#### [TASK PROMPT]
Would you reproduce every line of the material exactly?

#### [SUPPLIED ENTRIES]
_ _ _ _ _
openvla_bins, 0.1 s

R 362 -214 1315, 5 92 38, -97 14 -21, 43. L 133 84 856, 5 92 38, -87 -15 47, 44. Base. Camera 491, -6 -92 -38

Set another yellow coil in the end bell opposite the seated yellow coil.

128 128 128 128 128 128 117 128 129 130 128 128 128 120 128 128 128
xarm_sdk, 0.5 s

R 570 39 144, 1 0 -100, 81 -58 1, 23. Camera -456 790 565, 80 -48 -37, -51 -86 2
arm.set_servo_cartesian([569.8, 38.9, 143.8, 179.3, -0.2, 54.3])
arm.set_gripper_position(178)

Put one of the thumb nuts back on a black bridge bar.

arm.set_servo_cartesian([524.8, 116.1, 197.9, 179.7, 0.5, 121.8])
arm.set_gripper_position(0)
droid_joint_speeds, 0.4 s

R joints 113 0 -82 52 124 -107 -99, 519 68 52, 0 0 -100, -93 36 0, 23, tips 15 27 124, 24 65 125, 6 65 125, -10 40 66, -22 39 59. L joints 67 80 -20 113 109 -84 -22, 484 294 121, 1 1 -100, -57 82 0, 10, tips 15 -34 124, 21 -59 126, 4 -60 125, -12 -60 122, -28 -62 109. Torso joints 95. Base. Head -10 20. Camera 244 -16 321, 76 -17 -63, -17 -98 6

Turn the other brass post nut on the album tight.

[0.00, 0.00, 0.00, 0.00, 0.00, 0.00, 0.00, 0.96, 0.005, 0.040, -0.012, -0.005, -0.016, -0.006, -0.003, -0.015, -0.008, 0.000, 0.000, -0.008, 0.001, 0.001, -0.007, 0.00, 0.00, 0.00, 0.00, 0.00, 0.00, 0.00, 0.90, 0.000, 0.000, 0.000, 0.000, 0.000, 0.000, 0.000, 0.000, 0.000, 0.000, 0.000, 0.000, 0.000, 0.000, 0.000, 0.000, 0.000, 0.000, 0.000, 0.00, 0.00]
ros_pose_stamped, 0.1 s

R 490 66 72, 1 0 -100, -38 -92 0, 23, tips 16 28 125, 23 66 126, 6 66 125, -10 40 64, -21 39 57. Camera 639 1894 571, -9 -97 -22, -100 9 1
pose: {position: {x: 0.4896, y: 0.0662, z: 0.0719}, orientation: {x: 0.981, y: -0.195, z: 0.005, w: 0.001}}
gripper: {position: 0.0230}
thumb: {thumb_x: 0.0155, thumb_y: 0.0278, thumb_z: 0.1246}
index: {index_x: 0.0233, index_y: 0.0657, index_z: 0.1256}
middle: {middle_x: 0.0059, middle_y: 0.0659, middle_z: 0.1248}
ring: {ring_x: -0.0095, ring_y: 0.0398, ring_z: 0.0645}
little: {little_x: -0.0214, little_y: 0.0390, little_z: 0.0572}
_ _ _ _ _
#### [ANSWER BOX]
openvla_bins, 0.1 s

R 362 -214 1315, 5 92 38, -97 14 -21, 43. L 133 84 856, 5 92 38, -87 -15 47, 44. Base. Camera 491, -6 -92 -38

Set another yellow coil in the end bell opposite the seated yellow coil.

128 128 128 128 128 128 117 128 129 130 128 128 128 120 128 128 128
xarm_sdk, 0.5 s

R 570 39 144, 1 0 -100, 81 -58 1, 23. Camera -456 790 565, 80 -48 -37, -51 -86 2
arm.set_servo_cartesian([569.8, 38.9, 143.8, 179.3, -0.2, 54.3])
arm.set_gripper_position(178)

Put one of the thumb nuts back on a black bridge bar.

arm.set_servo_cartesian([524.8, 116.1, 197.9, 179.7, 0.5, 121.8])
arm.set_gripper_position(0)
droid_joint_speeds, 0.4 s

R joints 113 0 -82 52 124 -107 -99, 519 68 52, 0 0 -100, -93 36 0, 23, tips 15 27 124, 24 65 125, 6 65 125, -10 40 66, -22 39 59. L joints 67 80 -20 113 109 -84 -22, 484 294 121, 1 1 -100, -57 82 0, 10, tips 15 -34 124, 21 -59 126, 4 -60 125, -12 -60 122, -28 -62 109. Torso joints 95. Base. Head -10 20. Camera 244 -16 321, 76 -17 -63, -17 -98 6

Turn the other brass post nut on the album tight.

[0.00, 0.00, 0.00, 0.00, 0.00, 0.00, 0.00, 0.96, 0.005, 0.040, -0.012, -0.005, -0.016, -0.006, -0.003, -0.015, -0.008, 0.000, 0.000, -0.008, 0.001, 0.001, -0.007, 0.00, 0.00, 0.00, 0.00, 0.00, 0.00, 0.00, 0.90, 0.000, 0.000, 0.000, 0.000, 0.000, 0.000, 0.000, 0.000, 0.000, 0.000, 0.000, 0.000, 0.000, 0.000, 0.000, 0.000, 0.000, 0.000, 0.000, 0.00, 0.00]
ros_pose_stamped, 0.1 s

R 490 66 72, 1 0 -100, -38 -92 0, 23, tips 16 28 125, 23 66 126, 6 66 125, -10 40 64, -21 39 57. Camera 639 1894 571, -9 -97 -22, -100 9 1
pose: {position: {x: 0.4896, y: 0.0662, z: 0.0719}, orientation: {x: 0.981, y: -0.195, z: 0.005, w: 0.001}}
gripper: {position: 0.0230}
thumb: {thumb_x: 0.0155, thumb_y: 0.0278, thumb_z: 0.1246}
index: {index_x: 0.0233, index_y: 0.0657, index_z: 0.1256}
middle: {middle_x: 0.0059, middle_y: 0.0659, middle_z: 0.1248}
ring: {ring_x: -0.0095, ring_y: 0.0398, ring_z: 0.0645}
little: {little_x: -0.0214, little_y: 0.0390, little_z: 0.0572}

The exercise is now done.